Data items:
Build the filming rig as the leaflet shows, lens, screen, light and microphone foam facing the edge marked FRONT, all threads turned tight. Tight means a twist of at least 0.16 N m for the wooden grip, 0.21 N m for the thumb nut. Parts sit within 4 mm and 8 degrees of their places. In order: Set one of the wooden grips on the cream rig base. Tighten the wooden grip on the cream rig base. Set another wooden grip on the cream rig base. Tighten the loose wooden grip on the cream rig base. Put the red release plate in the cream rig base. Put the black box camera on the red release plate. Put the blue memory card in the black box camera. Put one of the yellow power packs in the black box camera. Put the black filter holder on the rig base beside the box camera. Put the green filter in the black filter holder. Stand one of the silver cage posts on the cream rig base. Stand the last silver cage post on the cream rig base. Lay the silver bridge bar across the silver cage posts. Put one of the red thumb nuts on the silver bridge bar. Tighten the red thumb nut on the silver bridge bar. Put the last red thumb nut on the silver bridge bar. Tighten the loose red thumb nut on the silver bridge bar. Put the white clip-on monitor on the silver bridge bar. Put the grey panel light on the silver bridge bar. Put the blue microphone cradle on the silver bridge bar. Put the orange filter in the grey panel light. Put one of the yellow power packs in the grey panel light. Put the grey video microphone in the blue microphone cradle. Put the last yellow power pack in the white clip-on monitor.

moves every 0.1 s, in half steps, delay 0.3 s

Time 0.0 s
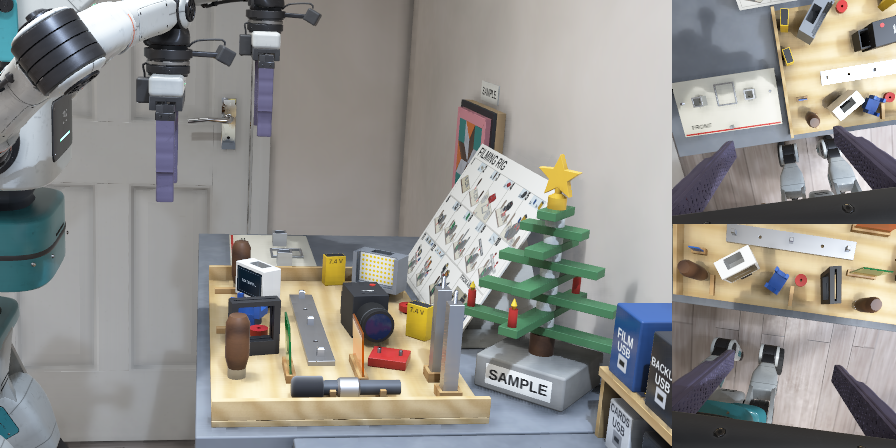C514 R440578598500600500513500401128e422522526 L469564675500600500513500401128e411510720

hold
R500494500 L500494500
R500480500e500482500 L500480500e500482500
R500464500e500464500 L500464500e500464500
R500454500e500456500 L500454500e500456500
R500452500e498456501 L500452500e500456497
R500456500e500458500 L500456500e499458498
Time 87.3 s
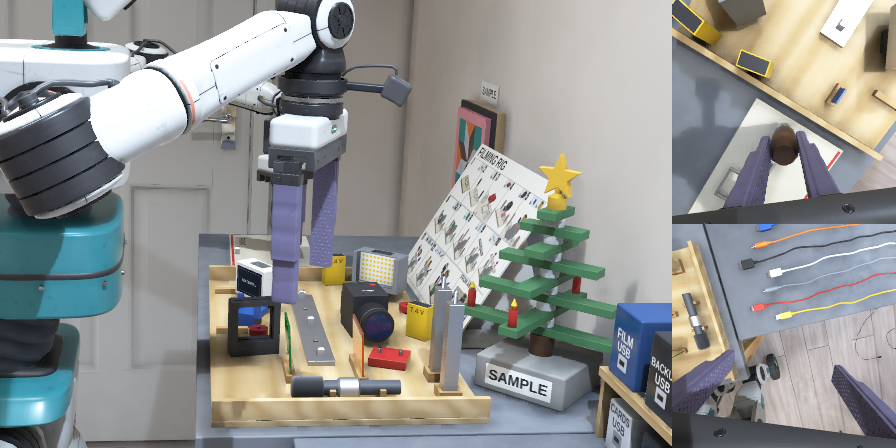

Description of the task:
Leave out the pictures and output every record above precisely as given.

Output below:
Build the filming rig as the leaflet shows, lens, screen, light and microphone foam facing the edge marked FRONT, all threads turned tight. Tight means a twist of at least 0.16 N m for the wooden grip, 0.21 N m for the thumb nut. Parts sit within 4 mm and 8 degrees of their places. In order: Set one of the wooden grips on the cream rig base. Tighten the wooden grip on the cream rig base. Set another wooden grip on the cream rig base. Tighten the loose wooden grip on the cream rig base. Put the red release plate in the cream rig base. Put the black box camera on the red release plate. Put the blue memory card in the black box camera. Put one of the yellow power packs in the black box camera. Put the black filter holder on the rig base beside the box camera. Put the green filter in the black filter holder. Stand one of the silver cage posts on the cream rig base. Stand the last silver cage post on the cream rig base. Lay the silver bridge bar across the silver cage posts. Put one of the red thumb nuts on the silver bridge bar. Tighten the red thumb nut on the silver bridge bar. Put the last red thumb nut on the silver bridge bar. Tighten the loose red thumb nut on the silver bridge bar. Put the white clip-on monitor on the silver bridge bar. Put the grey panel light on the silver bridge bar. Put the blue microphone cradle on the silver bridge bar. Put the orange filter in the grey panel light. Put one of the yellow power packs in the grey panel light. Put the grey video microphone in the blue microphone cradle. Put the last yellow power pack in the white clip-on monitor.

moves every 0.1 s, in half steps, delay 0.3 s

Time 0.0 s
C514 R440578598500600500513500401128e422522526 L469564675500600500513500401128e411510720

hold
R500494500 L500494500
R500480500e500482500 L500480500e500482500
R500464500e500464500 L500464500e500464500
R500454500e500456500 L500454500e500456500
R500452500e498456501 L500452500e500456497
R500456500e500458500 L500456500e499458498
Time 87.3 s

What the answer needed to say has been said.